Specifies the amount of packages Nmap is allowed per second.

fragment

Ths options causes the requested scan to use tiny fragmented IP packets. If a custom MTU value is set this options should not be used. Fragmentation is only supported for raw scans which include TCP and UDP (except connect scan und FTP bounce scan) and OS detection.

mtu

Specifies the length of the fragmented IP packet. The value must be a multiple of eight.

decoy

Causes a decoy scan to be performed, which makes it appear to the remote host that the host(s) you specify as decoys are scanning the target network too. Note that the hosts you use as decoys should be up or the target might get SYN flooded.

sourceIp

In some circumstances, Nmap may not be able to determine your source address. In this case use this option with the IP address of the interface which should be used to send packets through.
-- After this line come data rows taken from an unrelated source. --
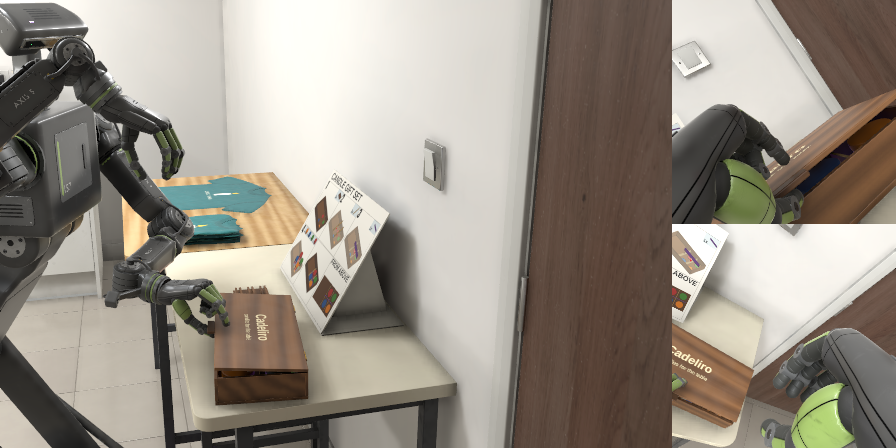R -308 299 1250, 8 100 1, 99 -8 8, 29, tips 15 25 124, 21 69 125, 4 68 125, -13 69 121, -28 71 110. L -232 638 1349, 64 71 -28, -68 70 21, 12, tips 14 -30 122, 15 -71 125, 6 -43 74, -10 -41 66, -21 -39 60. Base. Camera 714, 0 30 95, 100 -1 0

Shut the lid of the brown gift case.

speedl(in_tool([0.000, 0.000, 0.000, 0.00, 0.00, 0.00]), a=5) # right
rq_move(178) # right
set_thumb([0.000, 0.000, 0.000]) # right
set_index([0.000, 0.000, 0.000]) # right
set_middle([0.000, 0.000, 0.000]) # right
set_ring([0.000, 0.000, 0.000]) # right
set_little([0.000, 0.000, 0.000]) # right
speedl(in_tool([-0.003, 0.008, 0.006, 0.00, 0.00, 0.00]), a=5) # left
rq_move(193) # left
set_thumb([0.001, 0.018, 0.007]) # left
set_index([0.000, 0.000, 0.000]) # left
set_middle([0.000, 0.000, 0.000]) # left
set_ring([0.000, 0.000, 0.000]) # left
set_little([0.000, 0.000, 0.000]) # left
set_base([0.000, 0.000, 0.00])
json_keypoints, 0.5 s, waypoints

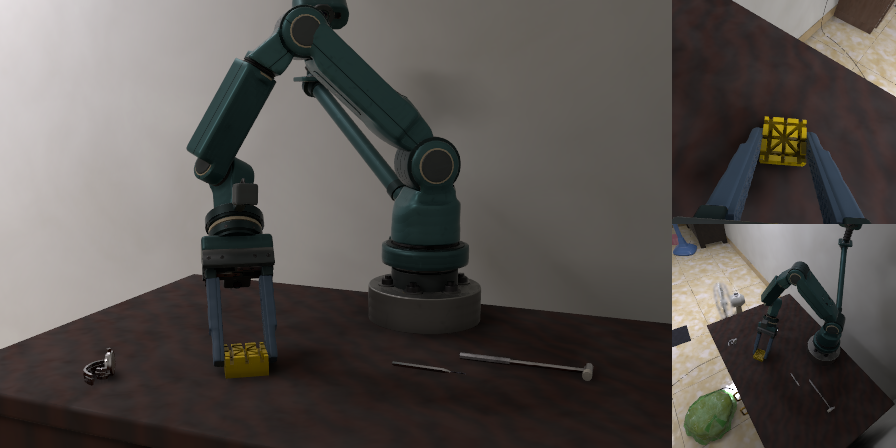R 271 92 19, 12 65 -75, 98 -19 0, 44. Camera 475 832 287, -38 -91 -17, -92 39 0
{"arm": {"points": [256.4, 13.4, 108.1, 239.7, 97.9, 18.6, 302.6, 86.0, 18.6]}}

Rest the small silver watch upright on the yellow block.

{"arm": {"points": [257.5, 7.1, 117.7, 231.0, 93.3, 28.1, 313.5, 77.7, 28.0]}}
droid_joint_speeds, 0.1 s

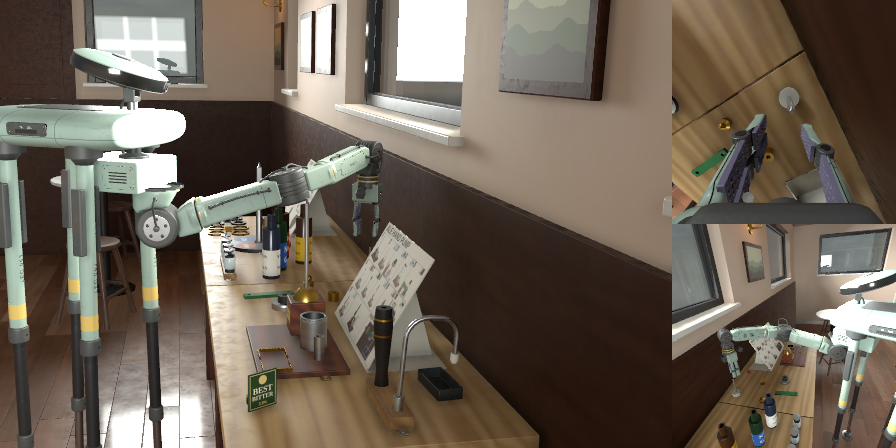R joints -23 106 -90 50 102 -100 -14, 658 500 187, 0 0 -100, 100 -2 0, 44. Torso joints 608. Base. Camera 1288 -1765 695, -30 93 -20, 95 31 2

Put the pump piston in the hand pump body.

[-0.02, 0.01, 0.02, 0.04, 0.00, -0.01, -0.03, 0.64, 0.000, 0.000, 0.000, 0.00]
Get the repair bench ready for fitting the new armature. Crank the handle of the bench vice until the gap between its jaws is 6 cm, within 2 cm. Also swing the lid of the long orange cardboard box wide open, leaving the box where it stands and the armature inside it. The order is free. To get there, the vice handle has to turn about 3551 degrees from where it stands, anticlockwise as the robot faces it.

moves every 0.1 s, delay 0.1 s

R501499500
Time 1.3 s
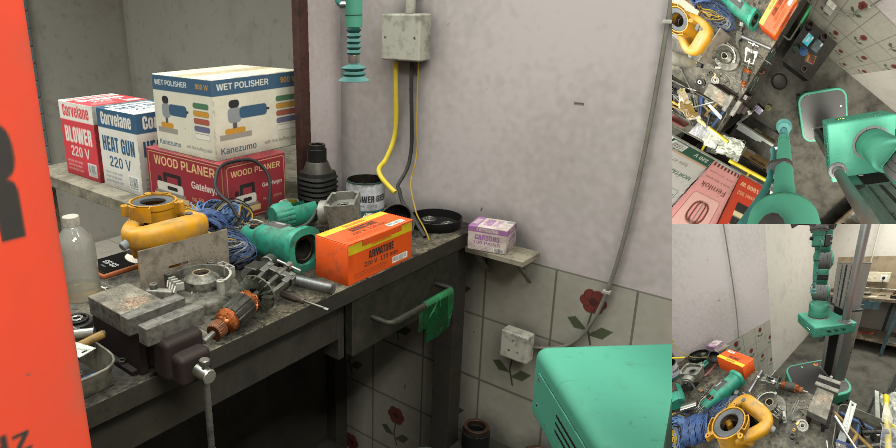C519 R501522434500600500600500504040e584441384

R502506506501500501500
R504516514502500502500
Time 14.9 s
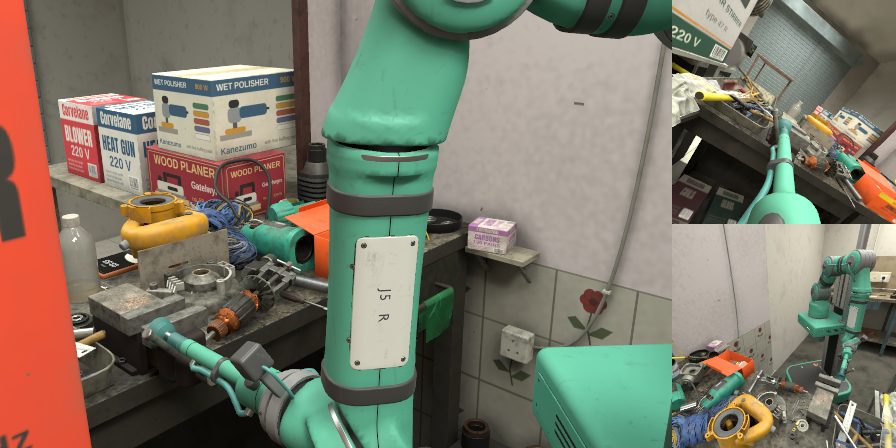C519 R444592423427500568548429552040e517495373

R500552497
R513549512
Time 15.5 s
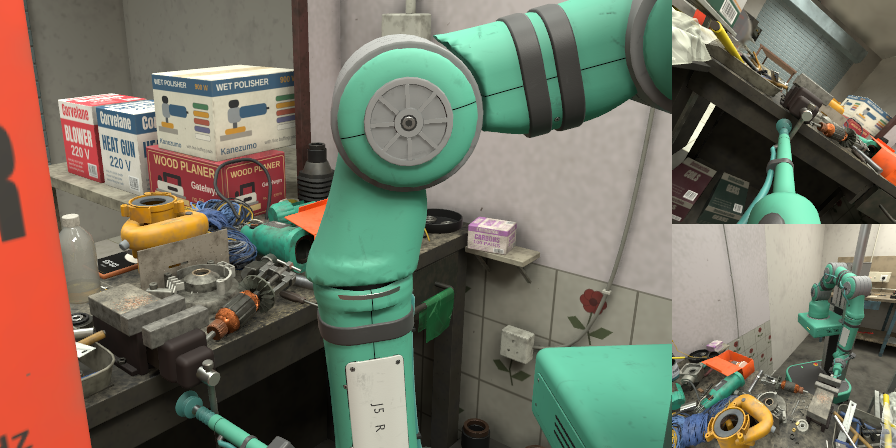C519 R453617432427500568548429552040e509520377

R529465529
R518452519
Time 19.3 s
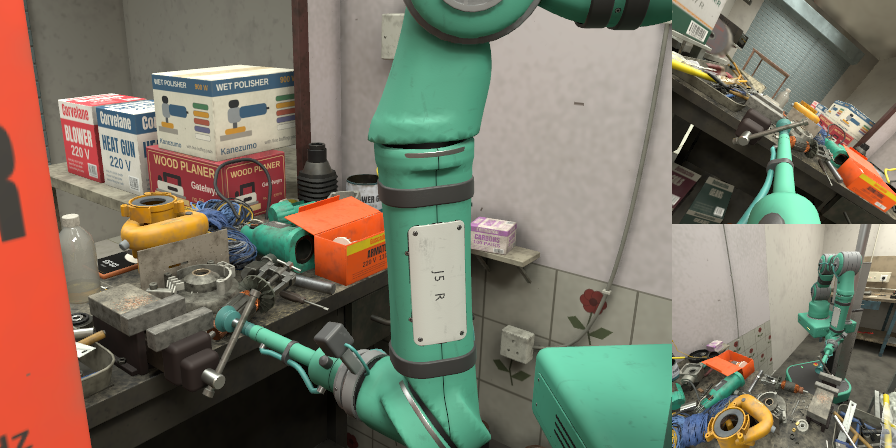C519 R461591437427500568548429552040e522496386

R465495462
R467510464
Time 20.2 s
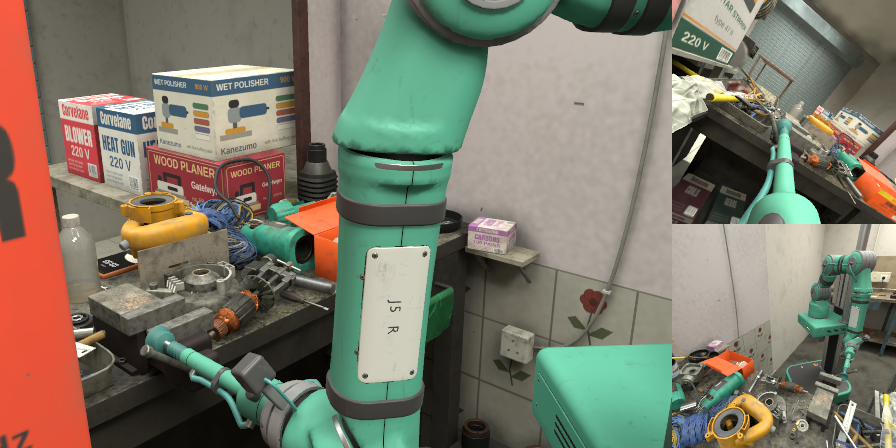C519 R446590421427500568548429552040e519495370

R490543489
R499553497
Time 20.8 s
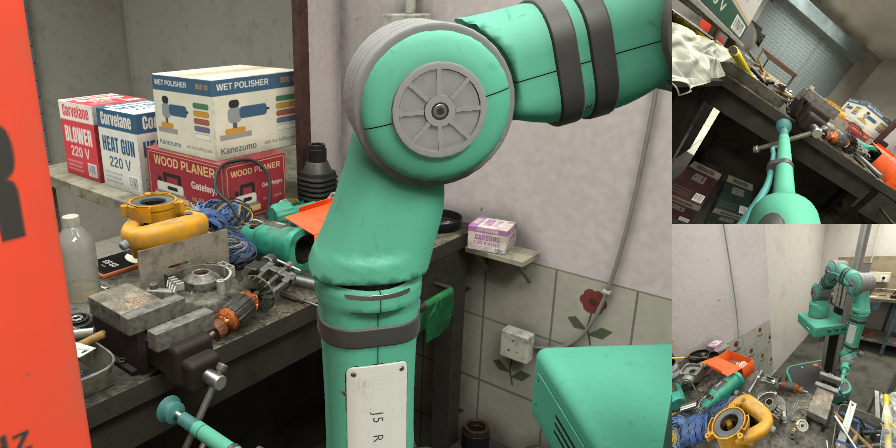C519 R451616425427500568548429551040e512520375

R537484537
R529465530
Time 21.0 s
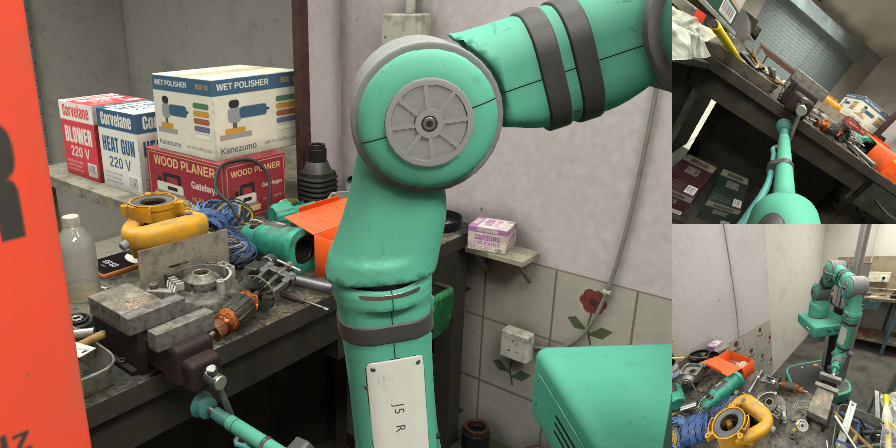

This option can also be used to spoof the source IP address. Note that in this case no reply packets will be received since their ar addressed to the spoofed IP address.

interface

Tells Nmap what interface to send and receive packets on. Nmap should be able to detect this automatically, but it will tell you if it cannot.

sourcePort

Specifies on which port Nmap send packets from. Most scanning operations that use raw sockets, including SYN and UDP scans, support the option completely.

sourceMac

Specifies which MAC address to use for sending raw ethernet frames.

proxy

Establishes TCP connections with a final target through supplied chain of one or more HTTP or SOCKS4 proxies.

badsum

Uses an invalid TCP, UDP or SCTP checksum for packets sent to target hosts.

ipv6

Enforces the use of IPv6 addresses.

sendMechanism

Forces Nmap to use the specified send mechanism.

  • ip Sends packets via raw IP sockets rather than sending lower level ethernet frames.
  • eth Sends packets at the raw ethernet (data link) layer rather than the higher IP (network) layer.
  • auto Tells Nmap to automatically select the proper send mechanism. Same as not defining the send mechanism.

disableArpPing

Nmap normally does ARP or IPv6 Neighbor Discovery discovery of locally connected ethernet hosts, even if other host discovery options are used. Use this option to disable this implicit behavior.

randomizePorts

By default, the ports to be scanned are randomized. This randomization is normally desirable. Set this options to false to scan the ports in sequential order instead.

skipHostDiscovery

This option skips the host discovery stage altogether. This options is necessary, when target hosts do not respond to ICMP ping packets.

port

Only scan the specified ports. This options specifies which ports should be scanned and overrides the default. Ports can also be specified by name according to what the port is referred in the nmap-services file.

portRatio

Scans all ports in the nmap-services file with a ratio greater that the given value. The value must be between 0.0 and 1.0.

topPorts

Scans the specified highest ratio ports found in the nmap-services file after excluding all port specified by excludePort. The value must be 1 or greater.